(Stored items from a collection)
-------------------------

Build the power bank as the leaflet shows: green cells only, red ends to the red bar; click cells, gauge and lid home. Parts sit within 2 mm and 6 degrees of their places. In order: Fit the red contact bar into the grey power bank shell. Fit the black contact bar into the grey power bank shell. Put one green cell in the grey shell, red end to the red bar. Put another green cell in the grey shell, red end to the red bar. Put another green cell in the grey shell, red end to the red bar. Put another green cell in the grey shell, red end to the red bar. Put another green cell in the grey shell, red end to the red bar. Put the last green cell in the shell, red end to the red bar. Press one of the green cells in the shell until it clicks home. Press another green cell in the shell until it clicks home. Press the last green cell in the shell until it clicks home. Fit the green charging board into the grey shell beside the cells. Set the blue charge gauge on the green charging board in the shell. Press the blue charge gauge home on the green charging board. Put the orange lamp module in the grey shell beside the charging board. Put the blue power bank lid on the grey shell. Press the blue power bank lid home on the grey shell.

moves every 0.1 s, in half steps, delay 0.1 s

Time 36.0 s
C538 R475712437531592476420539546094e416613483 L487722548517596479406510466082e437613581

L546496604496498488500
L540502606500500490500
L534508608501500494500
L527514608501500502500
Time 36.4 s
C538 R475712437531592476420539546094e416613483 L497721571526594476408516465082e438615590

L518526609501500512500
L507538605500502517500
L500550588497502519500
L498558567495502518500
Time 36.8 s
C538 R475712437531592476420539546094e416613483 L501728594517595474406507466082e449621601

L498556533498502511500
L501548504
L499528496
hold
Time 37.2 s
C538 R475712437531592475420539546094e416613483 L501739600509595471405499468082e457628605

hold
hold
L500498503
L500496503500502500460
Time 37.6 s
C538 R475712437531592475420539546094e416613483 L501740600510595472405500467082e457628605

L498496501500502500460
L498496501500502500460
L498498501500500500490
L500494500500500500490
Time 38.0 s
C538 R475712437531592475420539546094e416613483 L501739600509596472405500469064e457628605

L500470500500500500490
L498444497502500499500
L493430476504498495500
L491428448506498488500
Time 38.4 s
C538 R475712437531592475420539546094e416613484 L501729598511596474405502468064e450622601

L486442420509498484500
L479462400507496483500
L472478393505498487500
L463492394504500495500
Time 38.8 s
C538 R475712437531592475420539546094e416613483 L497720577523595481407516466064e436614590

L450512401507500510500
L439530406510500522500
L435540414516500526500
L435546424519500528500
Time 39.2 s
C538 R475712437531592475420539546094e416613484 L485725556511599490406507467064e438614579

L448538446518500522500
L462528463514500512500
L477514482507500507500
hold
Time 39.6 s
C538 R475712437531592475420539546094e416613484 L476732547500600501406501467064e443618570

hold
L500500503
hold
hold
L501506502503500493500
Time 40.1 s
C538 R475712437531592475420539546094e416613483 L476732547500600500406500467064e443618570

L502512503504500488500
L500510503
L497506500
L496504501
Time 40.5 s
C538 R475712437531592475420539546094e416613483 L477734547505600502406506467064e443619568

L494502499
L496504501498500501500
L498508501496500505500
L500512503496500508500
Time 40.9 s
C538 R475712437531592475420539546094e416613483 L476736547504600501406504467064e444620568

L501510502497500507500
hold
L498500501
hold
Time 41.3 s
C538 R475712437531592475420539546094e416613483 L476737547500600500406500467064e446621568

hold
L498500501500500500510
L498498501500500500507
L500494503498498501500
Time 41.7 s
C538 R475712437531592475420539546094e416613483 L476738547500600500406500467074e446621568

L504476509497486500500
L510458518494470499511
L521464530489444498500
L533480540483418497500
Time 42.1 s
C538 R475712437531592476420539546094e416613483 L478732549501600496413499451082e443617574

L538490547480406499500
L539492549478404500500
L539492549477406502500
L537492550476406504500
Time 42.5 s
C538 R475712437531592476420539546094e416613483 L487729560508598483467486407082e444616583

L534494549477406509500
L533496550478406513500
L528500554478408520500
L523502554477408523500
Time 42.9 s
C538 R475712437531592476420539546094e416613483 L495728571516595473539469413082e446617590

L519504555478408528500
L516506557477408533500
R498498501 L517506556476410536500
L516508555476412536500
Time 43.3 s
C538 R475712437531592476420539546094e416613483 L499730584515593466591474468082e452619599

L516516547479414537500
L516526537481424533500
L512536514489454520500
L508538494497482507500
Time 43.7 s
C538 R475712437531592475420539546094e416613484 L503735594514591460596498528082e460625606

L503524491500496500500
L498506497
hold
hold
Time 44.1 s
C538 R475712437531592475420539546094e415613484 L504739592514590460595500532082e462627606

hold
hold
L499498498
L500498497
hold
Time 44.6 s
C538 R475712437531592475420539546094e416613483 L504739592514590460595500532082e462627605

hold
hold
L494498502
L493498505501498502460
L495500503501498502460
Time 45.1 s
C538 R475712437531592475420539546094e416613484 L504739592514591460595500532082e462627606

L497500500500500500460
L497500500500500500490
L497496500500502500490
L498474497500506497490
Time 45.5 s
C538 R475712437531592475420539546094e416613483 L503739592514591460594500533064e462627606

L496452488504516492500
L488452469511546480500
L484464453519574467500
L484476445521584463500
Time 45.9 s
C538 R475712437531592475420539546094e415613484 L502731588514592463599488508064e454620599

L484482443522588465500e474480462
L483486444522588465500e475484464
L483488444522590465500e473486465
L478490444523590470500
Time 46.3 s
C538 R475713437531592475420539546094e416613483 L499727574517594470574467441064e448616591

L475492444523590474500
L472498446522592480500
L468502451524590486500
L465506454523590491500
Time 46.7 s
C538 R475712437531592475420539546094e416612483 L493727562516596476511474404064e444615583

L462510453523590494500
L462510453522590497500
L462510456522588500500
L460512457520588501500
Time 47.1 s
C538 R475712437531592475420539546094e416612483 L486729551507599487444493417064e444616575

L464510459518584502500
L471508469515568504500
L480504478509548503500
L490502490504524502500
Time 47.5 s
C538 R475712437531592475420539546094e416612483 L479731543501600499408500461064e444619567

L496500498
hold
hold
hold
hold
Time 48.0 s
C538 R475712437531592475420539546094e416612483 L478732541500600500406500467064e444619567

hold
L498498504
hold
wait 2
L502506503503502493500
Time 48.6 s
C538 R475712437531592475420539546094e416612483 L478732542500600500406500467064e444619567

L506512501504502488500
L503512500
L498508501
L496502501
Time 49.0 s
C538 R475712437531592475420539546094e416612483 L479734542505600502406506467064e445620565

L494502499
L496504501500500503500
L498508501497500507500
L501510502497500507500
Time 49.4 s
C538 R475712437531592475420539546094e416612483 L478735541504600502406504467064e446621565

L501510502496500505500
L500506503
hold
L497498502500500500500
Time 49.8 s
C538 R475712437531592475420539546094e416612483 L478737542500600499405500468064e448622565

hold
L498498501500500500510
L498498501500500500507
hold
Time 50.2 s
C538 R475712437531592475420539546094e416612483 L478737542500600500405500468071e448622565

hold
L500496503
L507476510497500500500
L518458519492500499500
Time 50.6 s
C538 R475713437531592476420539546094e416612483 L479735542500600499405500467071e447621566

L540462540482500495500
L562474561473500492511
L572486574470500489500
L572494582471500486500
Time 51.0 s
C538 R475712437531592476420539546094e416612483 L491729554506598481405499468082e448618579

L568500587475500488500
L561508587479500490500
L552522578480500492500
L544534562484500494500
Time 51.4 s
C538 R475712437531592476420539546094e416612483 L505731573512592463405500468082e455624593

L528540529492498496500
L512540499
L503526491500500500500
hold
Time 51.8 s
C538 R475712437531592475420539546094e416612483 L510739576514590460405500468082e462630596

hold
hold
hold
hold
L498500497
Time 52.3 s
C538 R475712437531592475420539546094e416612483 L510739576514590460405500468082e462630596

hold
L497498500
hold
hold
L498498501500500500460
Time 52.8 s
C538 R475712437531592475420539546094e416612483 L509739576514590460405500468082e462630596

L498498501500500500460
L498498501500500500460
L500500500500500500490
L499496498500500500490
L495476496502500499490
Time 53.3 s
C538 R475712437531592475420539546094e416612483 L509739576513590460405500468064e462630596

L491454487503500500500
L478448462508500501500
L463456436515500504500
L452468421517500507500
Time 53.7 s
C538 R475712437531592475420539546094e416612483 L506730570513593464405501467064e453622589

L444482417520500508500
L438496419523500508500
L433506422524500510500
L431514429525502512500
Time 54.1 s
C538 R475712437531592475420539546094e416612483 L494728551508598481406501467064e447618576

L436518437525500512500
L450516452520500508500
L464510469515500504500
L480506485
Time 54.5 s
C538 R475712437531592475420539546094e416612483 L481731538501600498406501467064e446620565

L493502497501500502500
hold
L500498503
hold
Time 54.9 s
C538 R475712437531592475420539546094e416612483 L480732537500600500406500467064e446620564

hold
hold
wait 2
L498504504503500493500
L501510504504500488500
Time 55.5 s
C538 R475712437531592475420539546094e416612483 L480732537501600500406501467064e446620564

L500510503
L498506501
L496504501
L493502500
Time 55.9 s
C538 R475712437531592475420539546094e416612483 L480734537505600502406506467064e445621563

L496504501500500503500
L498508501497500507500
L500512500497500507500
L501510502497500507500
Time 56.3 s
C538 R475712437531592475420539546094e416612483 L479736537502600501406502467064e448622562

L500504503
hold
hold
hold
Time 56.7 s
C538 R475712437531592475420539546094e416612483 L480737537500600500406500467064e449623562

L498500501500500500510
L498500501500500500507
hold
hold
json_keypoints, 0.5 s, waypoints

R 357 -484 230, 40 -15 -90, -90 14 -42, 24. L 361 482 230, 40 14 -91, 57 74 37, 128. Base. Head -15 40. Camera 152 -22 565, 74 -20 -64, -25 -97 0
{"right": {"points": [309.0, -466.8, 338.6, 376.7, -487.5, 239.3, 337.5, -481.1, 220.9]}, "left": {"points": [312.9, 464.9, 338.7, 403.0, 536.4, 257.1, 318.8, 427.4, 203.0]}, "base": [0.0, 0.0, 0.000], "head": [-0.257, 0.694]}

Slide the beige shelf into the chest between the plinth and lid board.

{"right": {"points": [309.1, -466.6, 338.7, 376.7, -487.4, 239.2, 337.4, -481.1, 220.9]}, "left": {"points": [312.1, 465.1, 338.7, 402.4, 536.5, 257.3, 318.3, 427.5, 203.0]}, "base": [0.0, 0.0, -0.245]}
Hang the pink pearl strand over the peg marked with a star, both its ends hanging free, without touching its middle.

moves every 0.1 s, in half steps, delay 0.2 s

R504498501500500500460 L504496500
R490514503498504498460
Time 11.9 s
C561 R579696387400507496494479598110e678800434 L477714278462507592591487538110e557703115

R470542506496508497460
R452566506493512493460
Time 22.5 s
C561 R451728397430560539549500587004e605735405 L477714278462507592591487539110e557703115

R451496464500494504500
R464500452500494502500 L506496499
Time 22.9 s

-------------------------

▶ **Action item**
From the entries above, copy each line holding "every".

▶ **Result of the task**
moves every 0.1 s, in half steps, delay 0.1 s
moves every 0.1 s, in half steps, delay 0.2 s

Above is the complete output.